Les animaux sont mis à mort à l’issue de la procédure afin de mesurer et quantifier la fibrose pulmonaire par des méthodes ex vivo classiques (histologie, dosage de protéines) et analyses des populations immunitaires par cytométrie en flux
Application de la règle des "3R"
1. Remplacement
Les poumons sont des organes très complexes, composés de plus de 40 types de cellules différentes. La fibrose pulmonaire est une maladie qui fait intervenir plusieurs mécanismes dans les poumons, comme l’inflammation et la transformation des tissus. Ainsi, pour bien comprendre cette maladie, il est nécessaire d’étudier l’organe entier, car aucun test en laboratoire sur des cellules seules ne peut remplacer l’étude chez un animal.
2. Réduction
Pour limiter le nombre d’animaux utilisés, cette étude est d’abord une étude pilote, c’est-à-dire une petite étude exploratoire. Elle permettra de vérifier si la protéine qui nous intéresse a un effet sur l’évolution de la fibrose et sur l’équilibre entre les cellules. En menant d’abord cette étude préliminaire, nous pourrons décider s’il est utile de faire une étude plus grande, ce qui évite d’utiliser un grand nombre d’animaux sans raison scientifique. De plus, notre équipe possède déjà beaucoup de données obtenues sur des cellules in vitro en laboratoire. En combinant ces informations avec l’étude pilote, nous utilisons le minimum d’animaux nécessaire tout en obtenant des résultats fiables.
3. Raffinement
Les souris seront hébergées dans un environnement confortable, avec lumière, température et bruit contrôlés, dans des cages adaptées pouvant accueillir jusqu’à 10 animaux. Elles disposeront d’éléments pour jouer et se cacher, comme des tunnels en plastique et des papiers, afin de réduire le stress et l’ennui. Elles auront aussi de la nourriture spéciale à volonté, comme des aliments gélifiés ou des morceaux de pommes, pour éviter la perte de poids. Le suivi sera quotidien, assuré par du personnel qualifié, afin de détecter rapidement tout signe de malaise. Une attention particulière sera portée pour s’assurer qu’elles reprennent une activité normale après l’anesthésie.

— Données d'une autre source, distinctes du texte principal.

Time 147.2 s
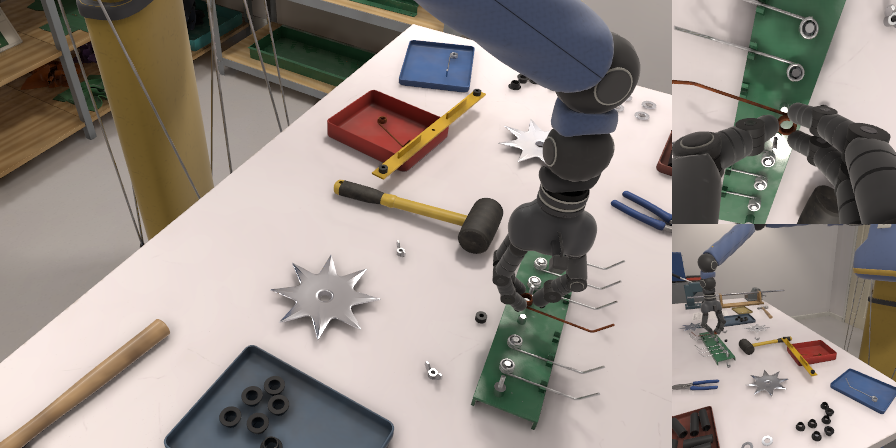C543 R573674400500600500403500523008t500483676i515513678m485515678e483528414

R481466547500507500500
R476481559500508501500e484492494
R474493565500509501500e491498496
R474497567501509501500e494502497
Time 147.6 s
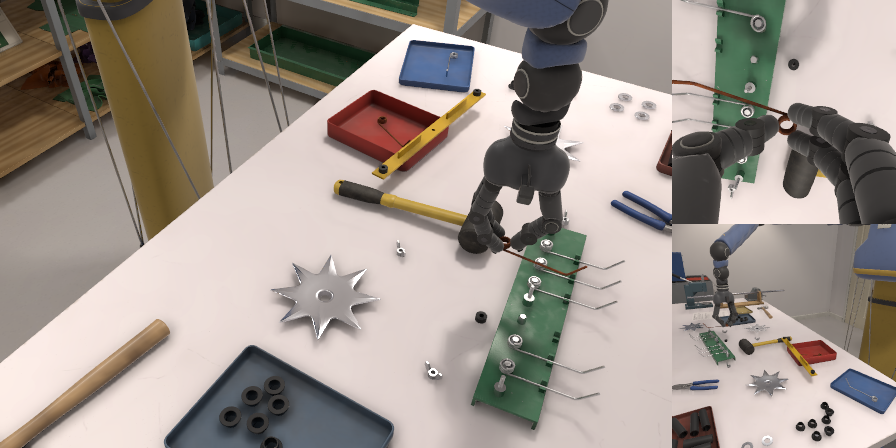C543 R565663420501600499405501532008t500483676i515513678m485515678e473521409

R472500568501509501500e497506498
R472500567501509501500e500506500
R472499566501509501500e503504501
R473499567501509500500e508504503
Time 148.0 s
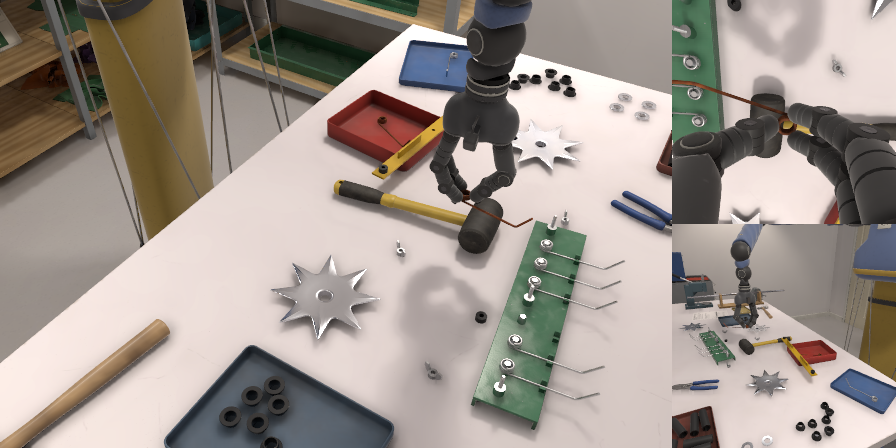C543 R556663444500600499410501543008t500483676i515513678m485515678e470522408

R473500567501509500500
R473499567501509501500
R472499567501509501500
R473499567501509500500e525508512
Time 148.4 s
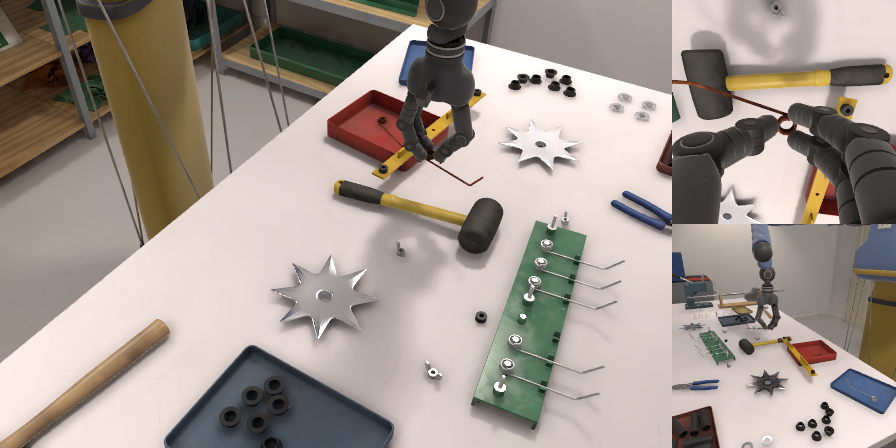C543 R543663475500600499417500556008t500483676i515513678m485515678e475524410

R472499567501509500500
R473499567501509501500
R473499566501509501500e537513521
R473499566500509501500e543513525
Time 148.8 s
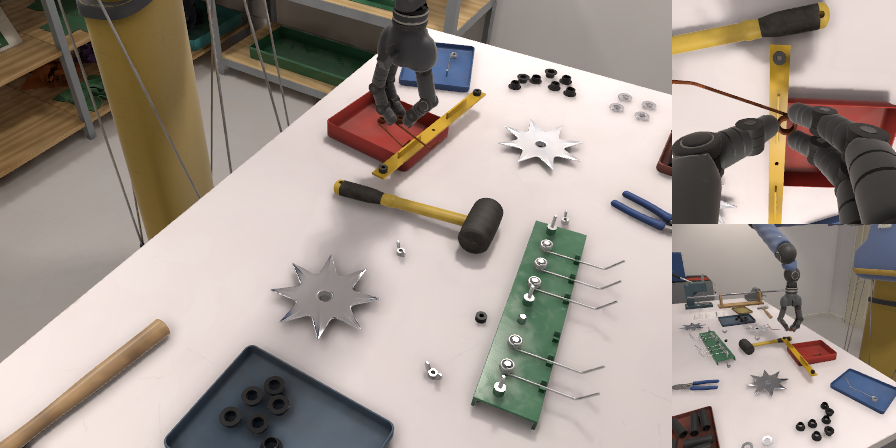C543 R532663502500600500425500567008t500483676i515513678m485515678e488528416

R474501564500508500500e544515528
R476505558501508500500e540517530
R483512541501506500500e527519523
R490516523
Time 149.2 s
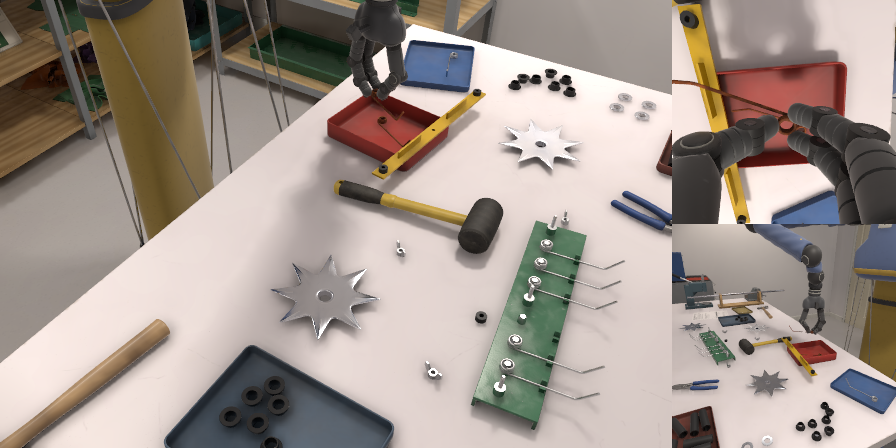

Expliquer le choix des espèces et les stades de développement y afférents.
Nous allons utiliser des souris pour cette étude car elles sont le meilleur modèle connu pour étudier la fibrose pulmonaire. Beaucoup de recherches ont déjà utilisé des souris pour cette maladie, ce qui permet de comparer facilement nos résultats avec ceux d’autres équipes dans le monde. Les souris ont aussi l’avantage d’être les seules espèces où il est possible de créer des animaux transgéniques. Les souris permettent également de réaliser plusieurs types d’injections et de prélèvements, un peu comme ce qui se fait chez l’homme en recherche clinique. Pour cette étude, nous utiliserons des souris âgées de 8 à 14 semaines et pesant au moins 21 grammes. À cet âge, elles sont considérées comme adultes, avec des poumons et un système immunitaire bien développés. D’après notre expérience, la fibrose, est plus toxique chez les souris petites. Pour limiter ce risque, nous choisissons des souris suffisamment grandes et robustes : des mâles pesant plus de 21 grammes, afin de réduire les signes de malaise.